Newswise — Mark Salvatore has been studying Mars’ surface for years. With NASA’s InSight mission launching, he may (relatively) soon get a chance to look much deeper. This mission, Salvatore said—the first to land on Mars since the Curiosity Rover—could clarify the timeline of Mars’ surface hardening and the end of liquid water on the surface. It also could tell planetary geologists like himself more about the seismic activity and interior structure of Earth’s closest planetary neighbor.

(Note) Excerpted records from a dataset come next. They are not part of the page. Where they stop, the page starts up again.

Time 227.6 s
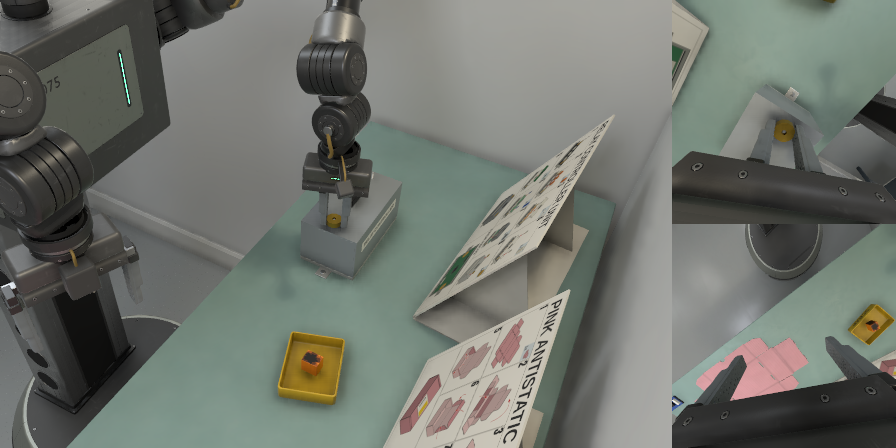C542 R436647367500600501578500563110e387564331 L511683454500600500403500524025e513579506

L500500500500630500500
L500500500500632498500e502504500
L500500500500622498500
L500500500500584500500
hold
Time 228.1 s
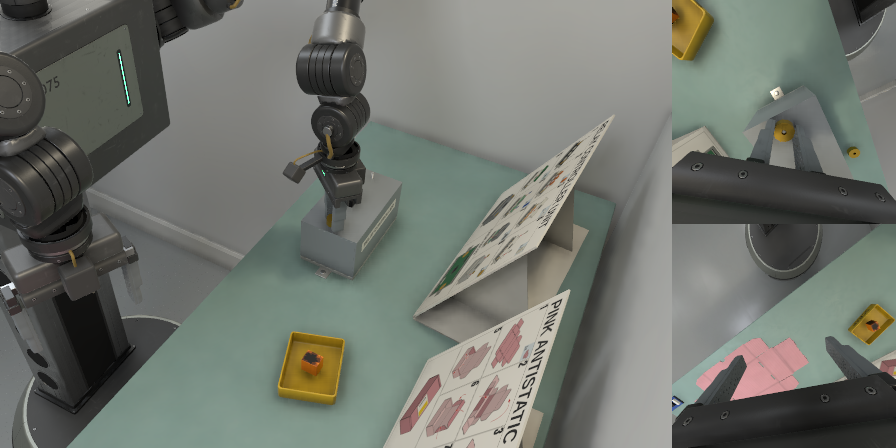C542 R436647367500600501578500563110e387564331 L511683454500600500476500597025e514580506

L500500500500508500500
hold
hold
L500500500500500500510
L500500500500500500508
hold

 Salvatore is an assistant professor in the Department of Physics and Astronomy at Northern Arizona University. His research focuses on the formation and evolution of planetary surfaces using a field, lab and remote sensing techniques. Much of his field research takes place in Antarctica, which is similarly cold and dry. Salvatore also has a grant from NASA to support his work in NAU’s Mars Science Laboratory Curiosity Rover, which allows him to collaborate with scientists, engineers and NASA’s rover operators to guide the Curiosity around Mars.

 Expert: Mark Salvatore, assistant professor of astronomy; (928) 523-0324 or [email protected]                                           

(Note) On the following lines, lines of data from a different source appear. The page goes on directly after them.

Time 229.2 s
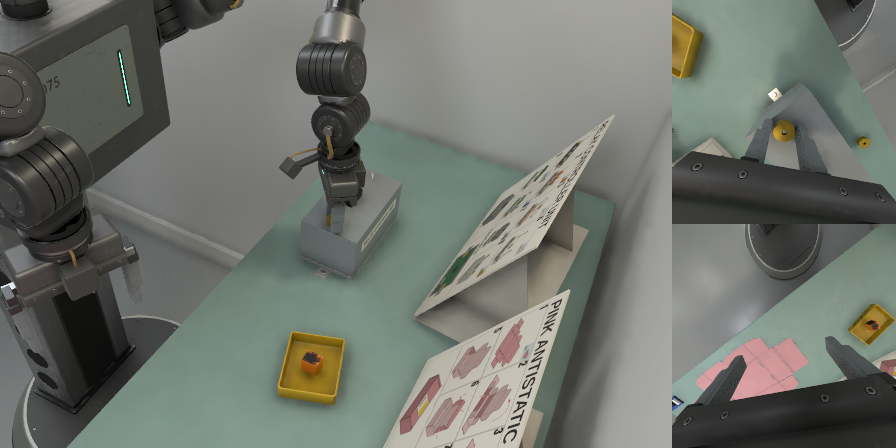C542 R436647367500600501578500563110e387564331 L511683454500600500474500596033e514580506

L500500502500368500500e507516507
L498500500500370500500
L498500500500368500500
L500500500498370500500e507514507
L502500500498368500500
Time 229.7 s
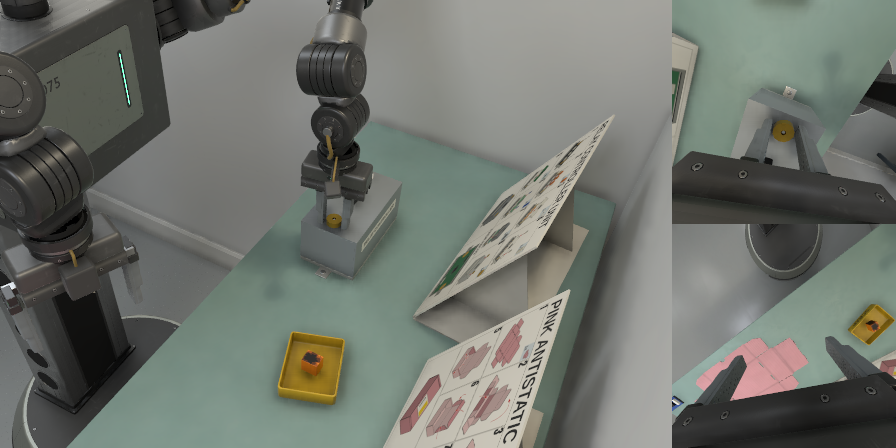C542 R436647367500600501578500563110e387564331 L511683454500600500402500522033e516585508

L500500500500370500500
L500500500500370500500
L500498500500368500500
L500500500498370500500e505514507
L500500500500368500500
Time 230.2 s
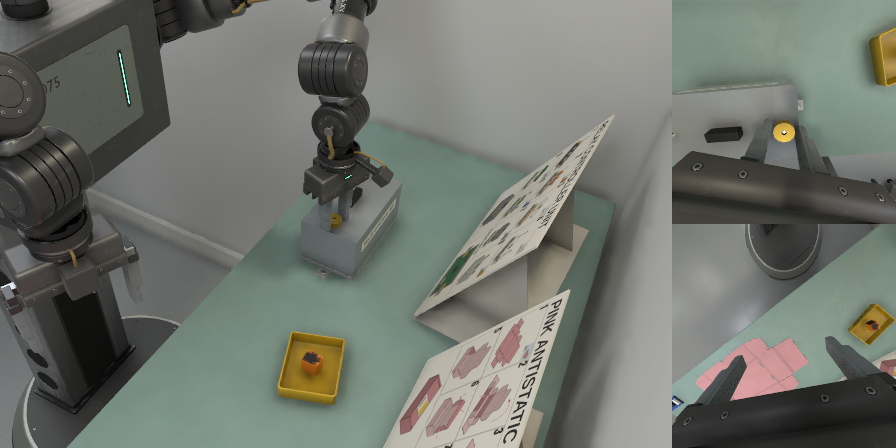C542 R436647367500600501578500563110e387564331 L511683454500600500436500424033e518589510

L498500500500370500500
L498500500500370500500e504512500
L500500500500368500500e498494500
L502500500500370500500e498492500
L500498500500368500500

  • Significance of the mission: The mission will provide the clearest "look" into the interior structure of Mars, leading to a better understanding of the thickness and structure of the martian core, mantle and crust. Operating seismometers that have detected seismic activity have only been deployed on the Earth and the moon (the Mars Viking landers in the 1970s had seismometers, but there were numerous issues that led to inconclusive results). Because Mars is intermediate in size between the Earth and the moon, understanding the internal structure of this intermediate rocky planet will help us to understand planetary formation and differentiation processes.
  • Meaning for further research: Future research will benefit from this improved understanding as it can potentially clarify when the molten outer core of Mars solidified, destroying the magnetic field and leading to global environmental changes as the atmosphere was stripped away by the solar wind. As a scientist interested in the martian surface and environment, this aspect is of particular interest to me. The stripping of the martian atmosphere almost certainly coincides with the end of liquid water on the martian surface, so this information can place important constraints on the timing of martian surface processes and surface habitability.
  • What scientists are hoping to find: Seismic activity can originate in a few different ways on planetary surfaces. First (and most exciting) would be "marsquakes," where internal stresses within the crust lead to the equivalent of martian earthquakes. This deep seismicity (originating many kilometers below the surface) can propagate seismic waves to a great depth and provide information about the internal structure of the planet. The second source of seismicity is meteorite impacts, which are concentrated at the surface but provide similar seismic information. By interpreting these signals and feeding them into detailed models of the interior structure of the planet, scientists can learn quite a bit about what subsurface properties must be present to reproduce these signals.